The last section addresses the control for confounds, including the influence of length of illness, comorbidity with other illnesses, and exposure to therapeutic drugs. The best way to control for these confounds is to have the appropriate controls, including samples from individuals who are ill for different lengths of time, who have one or more illnesses, or who are on or off medication at the time of death. Those controls are clearcut and straightforward, but require a large bank of specimens from healthy subjects and ill patients with a variety of backgrounds and environmental exposures. This is a clear limitation and again emphasizes the need for continued collection and development of postmortem brain banks. Another approach for dealing with some of these problems is to model confounds in rodents or nonhuman primates, for example, the influence of different types of medication.

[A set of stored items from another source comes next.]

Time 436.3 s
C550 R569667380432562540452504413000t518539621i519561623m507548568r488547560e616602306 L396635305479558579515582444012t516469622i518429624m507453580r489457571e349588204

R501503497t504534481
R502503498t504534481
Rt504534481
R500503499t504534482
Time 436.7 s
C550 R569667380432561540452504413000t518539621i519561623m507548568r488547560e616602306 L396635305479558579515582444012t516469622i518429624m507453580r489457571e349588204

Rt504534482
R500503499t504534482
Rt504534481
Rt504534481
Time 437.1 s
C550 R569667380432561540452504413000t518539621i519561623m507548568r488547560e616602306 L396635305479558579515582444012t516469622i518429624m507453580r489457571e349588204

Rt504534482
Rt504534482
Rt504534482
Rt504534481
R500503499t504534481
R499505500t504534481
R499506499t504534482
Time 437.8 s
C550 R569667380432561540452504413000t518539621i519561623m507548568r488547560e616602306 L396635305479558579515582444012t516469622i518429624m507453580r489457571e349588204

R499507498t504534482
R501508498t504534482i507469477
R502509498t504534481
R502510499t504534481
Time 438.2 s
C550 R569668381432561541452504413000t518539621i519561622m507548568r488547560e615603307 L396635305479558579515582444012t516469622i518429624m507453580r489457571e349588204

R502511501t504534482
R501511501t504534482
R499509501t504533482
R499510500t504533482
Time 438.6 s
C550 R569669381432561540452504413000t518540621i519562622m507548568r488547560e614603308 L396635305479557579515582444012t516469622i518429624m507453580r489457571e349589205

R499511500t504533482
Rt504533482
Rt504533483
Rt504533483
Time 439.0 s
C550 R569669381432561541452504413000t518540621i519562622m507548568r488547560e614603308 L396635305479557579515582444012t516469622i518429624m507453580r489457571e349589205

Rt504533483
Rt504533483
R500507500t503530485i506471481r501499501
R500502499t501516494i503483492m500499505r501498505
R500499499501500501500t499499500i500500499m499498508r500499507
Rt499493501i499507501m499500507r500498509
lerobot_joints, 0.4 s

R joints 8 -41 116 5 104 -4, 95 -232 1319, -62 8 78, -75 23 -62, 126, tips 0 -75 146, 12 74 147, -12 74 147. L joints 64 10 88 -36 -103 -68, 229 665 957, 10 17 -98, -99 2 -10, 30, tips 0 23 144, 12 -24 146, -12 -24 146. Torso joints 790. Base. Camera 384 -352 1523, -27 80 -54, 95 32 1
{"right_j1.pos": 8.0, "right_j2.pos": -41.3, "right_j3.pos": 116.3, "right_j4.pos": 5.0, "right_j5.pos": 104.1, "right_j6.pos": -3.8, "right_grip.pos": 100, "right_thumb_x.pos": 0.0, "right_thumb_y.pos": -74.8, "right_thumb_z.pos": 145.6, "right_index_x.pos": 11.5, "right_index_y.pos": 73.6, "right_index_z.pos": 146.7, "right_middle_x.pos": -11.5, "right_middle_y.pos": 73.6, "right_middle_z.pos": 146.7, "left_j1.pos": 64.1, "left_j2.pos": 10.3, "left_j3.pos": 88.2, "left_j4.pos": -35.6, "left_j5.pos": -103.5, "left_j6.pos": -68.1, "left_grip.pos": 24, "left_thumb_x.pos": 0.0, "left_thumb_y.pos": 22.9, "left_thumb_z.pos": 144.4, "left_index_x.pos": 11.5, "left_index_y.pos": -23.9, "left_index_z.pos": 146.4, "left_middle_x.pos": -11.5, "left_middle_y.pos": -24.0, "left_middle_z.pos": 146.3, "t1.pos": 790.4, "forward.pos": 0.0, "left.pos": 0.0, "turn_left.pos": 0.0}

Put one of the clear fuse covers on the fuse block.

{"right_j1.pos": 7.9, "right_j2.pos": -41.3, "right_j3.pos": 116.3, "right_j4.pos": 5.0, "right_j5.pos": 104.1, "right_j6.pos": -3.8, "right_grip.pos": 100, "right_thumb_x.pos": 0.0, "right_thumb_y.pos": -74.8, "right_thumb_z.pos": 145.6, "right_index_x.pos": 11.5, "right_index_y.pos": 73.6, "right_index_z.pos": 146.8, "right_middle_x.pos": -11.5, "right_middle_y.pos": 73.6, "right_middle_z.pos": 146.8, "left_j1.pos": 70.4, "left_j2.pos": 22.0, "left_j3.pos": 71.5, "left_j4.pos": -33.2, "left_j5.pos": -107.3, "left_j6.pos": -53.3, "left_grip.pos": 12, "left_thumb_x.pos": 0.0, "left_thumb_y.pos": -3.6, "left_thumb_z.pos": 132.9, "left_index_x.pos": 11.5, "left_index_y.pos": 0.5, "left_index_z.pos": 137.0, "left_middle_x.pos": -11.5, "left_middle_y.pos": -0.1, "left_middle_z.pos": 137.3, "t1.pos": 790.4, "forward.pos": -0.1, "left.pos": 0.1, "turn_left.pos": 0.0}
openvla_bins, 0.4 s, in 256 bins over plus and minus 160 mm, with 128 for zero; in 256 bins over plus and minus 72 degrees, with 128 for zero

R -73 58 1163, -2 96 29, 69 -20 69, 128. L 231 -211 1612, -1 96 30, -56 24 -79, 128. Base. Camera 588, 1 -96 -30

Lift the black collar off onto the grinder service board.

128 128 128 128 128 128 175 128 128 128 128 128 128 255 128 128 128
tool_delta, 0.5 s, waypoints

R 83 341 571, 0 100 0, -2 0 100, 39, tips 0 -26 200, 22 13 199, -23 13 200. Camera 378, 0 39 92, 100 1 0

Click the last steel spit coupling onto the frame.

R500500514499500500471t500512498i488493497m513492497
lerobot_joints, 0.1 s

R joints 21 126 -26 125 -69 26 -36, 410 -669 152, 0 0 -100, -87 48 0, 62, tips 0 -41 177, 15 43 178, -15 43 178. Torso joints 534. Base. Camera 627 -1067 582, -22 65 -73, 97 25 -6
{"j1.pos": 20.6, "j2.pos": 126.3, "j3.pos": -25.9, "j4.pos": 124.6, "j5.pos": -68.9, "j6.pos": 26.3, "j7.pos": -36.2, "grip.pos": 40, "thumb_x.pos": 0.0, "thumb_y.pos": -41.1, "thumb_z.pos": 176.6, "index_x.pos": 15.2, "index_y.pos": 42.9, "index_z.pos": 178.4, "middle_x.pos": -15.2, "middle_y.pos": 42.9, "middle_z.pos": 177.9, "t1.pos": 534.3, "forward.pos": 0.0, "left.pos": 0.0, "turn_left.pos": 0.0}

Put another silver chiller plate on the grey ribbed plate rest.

Continued use and improvement of postmortem studies will contribute to the difficult task of elucidating the neurobiological abnormalities underlying major psychiatric illnesses such as anxiety, depression, and schizophrenia. Moreover, postmortem studies can be combined with genetic and brain imaging approaches in a complimentary fashion. For example, studies of brain tissue can determine the outcome of a genetic mutation that has been identified (i.e., is the expression of the mutated gene altered), or conversely can determine if altered expression of a novel gene identified by postmortem analysis results from a genetic abnormality (i.e., is the altered expression a result of a gene mutation). The latter possibility is especially exciting with the advent of DNA microarray approaches that allow for the analysis of thousands of genes on a single chip and is not limited to preconceived hypotheses. The ability to characterize molecular and cellular alterations will be accomplished at a more rapid rate when the number and quality of brain specimens is substantially increased and with continued improvements in the design of studies. Although this is an extremely complex and difficult task, the use of postmortem tissue as a component of multidisciplinary approaches offers the hope of improving the diagnosis and treatment debilitating psychiatric illnesses.